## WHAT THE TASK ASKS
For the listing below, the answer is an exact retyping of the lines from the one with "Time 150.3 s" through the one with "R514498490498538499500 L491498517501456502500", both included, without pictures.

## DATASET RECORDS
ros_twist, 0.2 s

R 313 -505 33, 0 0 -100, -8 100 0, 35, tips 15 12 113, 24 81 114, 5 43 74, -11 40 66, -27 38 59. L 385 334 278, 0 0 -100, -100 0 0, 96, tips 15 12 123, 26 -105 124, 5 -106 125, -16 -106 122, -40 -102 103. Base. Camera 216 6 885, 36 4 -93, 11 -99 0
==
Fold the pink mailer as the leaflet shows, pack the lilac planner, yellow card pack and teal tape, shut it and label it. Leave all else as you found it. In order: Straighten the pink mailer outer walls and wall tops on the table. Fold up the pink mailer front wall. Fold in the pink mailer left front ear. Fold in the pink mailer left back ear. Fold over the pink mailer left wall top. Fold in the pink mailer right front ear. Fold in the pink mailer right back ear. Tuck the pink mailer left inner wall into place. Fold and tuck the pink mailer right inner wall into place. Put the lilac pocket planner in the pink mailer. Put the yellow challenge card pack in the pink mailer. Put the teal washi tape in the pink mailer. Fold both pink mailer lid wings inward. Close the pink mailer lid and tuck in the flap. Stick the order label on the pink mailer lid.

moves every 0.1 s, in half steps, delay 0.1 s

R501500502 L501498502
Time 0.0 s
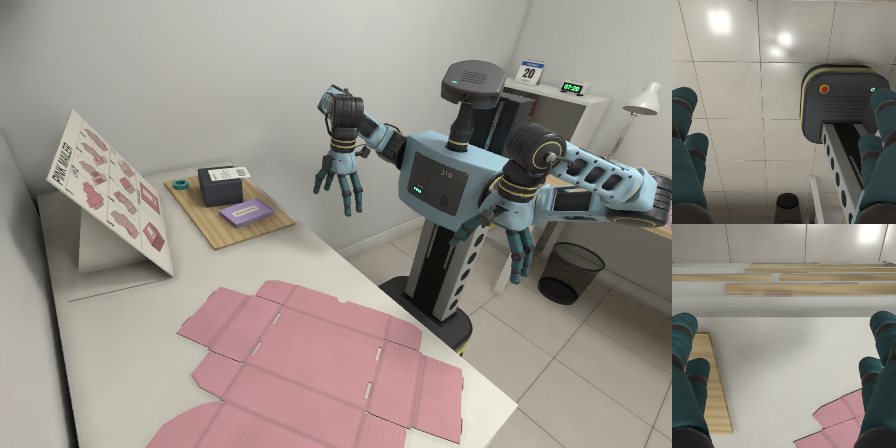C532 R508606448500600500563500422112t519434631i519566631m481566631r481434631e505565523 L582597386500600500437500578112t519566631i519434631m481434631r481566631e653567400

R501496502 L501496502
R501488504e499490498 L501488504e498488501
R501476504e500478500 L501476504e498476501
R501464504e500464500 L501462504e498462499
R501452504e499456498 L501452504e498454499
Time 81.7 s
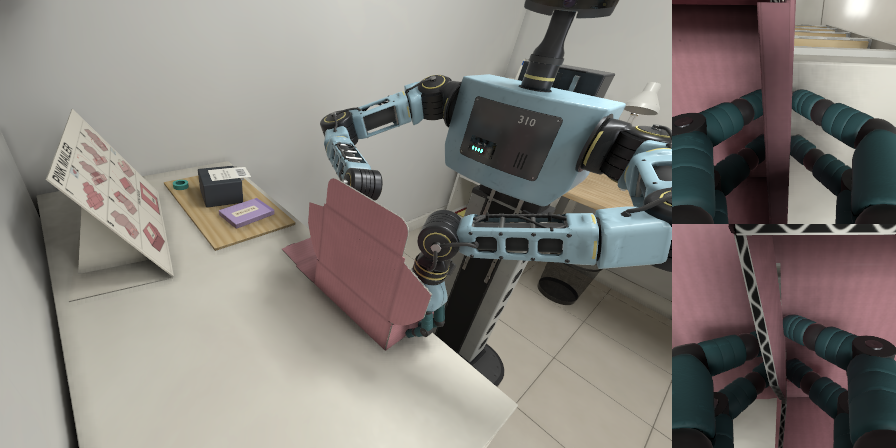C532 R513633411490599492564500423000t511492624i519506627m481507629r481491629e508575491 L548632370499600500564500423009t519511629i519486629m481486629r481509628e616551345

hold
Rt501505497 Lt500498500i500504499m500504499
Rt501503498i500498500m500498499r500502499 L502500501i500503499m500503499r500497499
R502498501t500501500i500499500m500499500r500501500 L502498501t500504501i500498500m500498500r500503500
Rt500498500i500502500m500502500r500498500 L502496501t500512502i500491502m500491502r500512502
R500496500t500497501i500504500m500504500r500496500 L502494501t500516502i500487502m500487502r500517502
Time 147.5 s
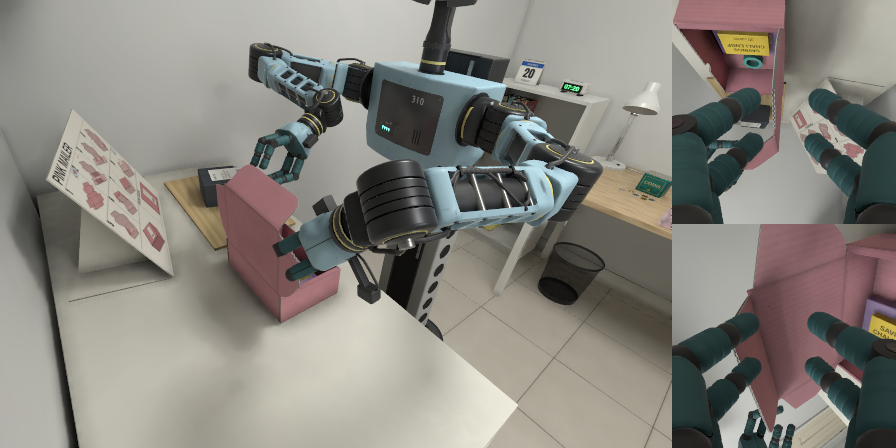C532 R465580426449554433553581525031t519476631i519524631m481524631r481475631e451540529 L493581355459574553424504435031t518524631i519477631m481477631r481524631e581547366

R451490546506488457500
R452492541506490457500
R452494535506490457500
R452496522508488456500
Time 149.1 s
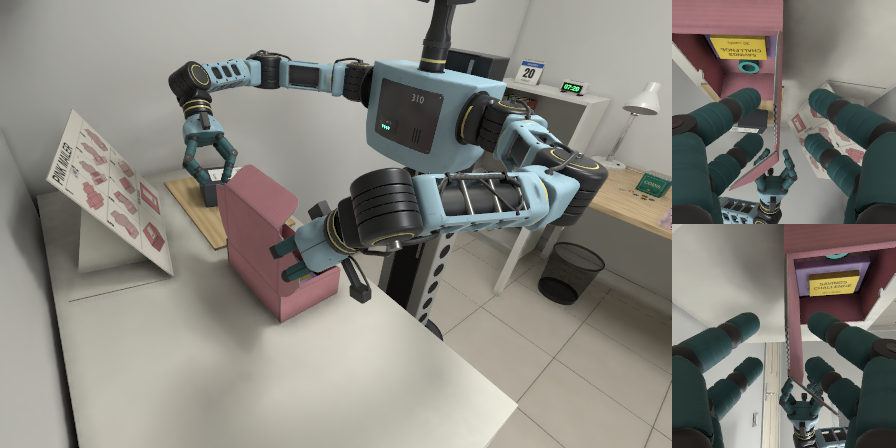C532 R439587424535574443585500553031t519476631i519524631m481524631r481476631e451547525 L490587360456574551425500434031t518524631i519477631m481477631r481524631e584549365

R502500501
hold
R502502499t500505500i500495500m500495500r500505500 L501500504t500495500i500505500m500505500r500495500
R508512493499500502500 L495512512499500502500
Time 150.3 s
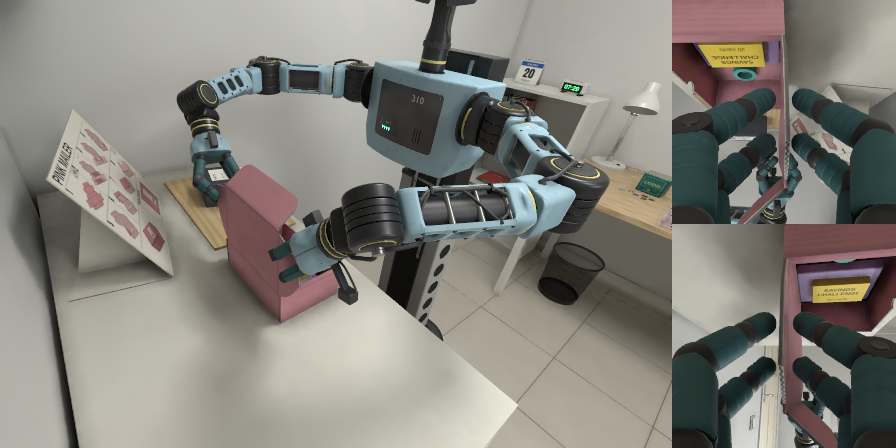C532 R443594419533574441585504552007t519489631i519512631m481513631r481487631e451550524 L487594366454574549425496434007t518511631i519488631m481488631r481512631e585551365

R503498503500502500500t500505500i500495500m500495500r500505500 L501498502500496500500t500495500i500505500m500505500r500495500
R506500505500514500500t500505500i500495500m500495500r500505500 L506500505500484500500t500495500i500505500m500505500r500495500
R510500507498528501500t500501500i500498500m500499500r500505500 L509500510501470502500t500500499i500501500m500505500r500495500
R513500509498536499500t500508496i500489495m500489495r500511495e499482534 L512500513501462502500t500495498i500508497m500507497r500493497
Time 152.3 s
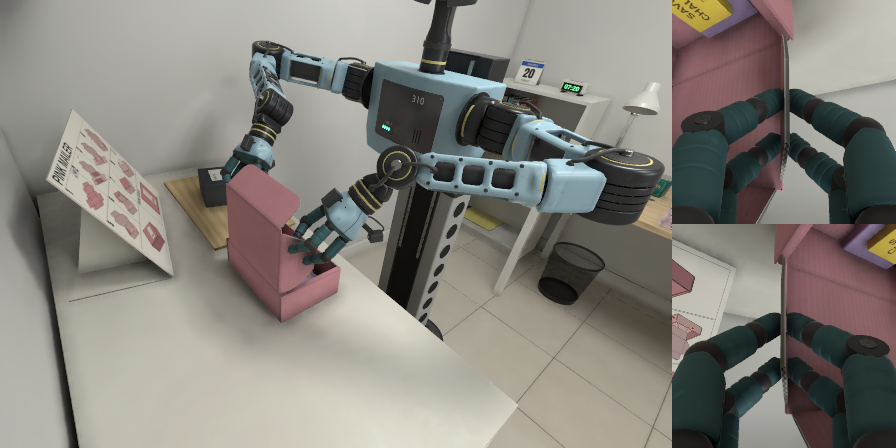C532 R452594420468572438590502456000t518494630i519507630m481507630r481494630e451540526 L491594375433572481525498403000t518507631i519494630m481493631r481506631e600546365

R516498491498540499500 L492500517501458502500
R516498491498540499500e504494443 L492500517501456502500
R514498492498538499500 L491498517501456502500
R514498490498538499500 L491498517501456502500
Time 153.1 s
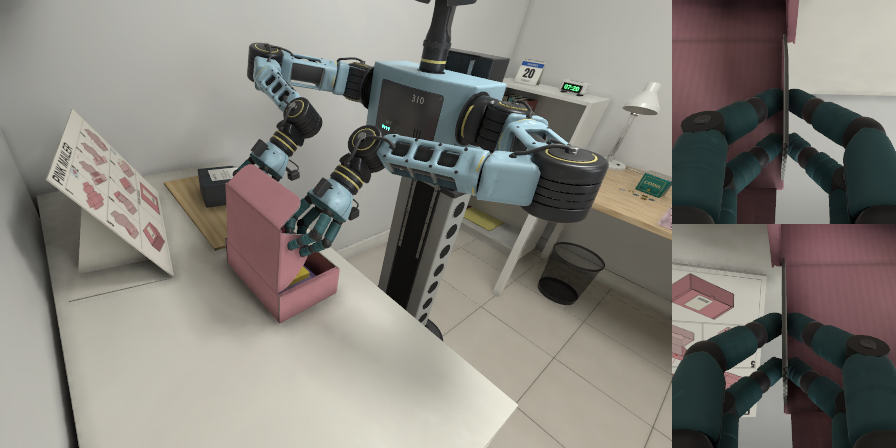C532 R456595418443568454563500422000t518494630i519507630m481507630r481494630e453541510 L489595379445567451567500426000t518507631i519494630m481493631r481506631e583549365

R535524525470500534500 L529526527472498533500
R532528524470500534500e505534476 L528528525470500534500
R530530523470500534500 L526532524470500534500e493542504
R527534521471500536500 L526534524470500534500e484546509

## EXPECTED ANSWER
Time 150.3 s
C532 R443594419533574441585504552007t519489631i519512631m481513631r481487631e451550524 L487594366454574549425496434007t518511631i519488631m481488631r481512631e585551365

R503498503500502500500t500505500i500495500m500495500r500505500 L501498502500496500500t500495500i500505500m500505500r500495500
R506500505500514500500t500505500i500495500m500495500r500505500 L506500505500484500500t500495500i500505500m500505500r500495500
R510500507498528501500t500501500i500498500m500499500r500505500 L509500510501470502500t500500499i500501500m500505500r500495500
R513500509498536499500t500508496i500489495m500489495r500511495e499482534 L512500513501462502500t500495498i500508497m500507497r500493497
Time 152.3 s
C532 R452594420468572438590502456000t518494630i519507630m481507630r481494630e451540526 L491594375433572481525498403000t518507631i519494630m481493631r481506631e600546365

R516498491498540499500 L492500517501458502500
R516498491498540499500e504494443 L492500517501456502500
R514498492498538499500 L491498517501456502500
R514498490498538499500 L491498517501456502500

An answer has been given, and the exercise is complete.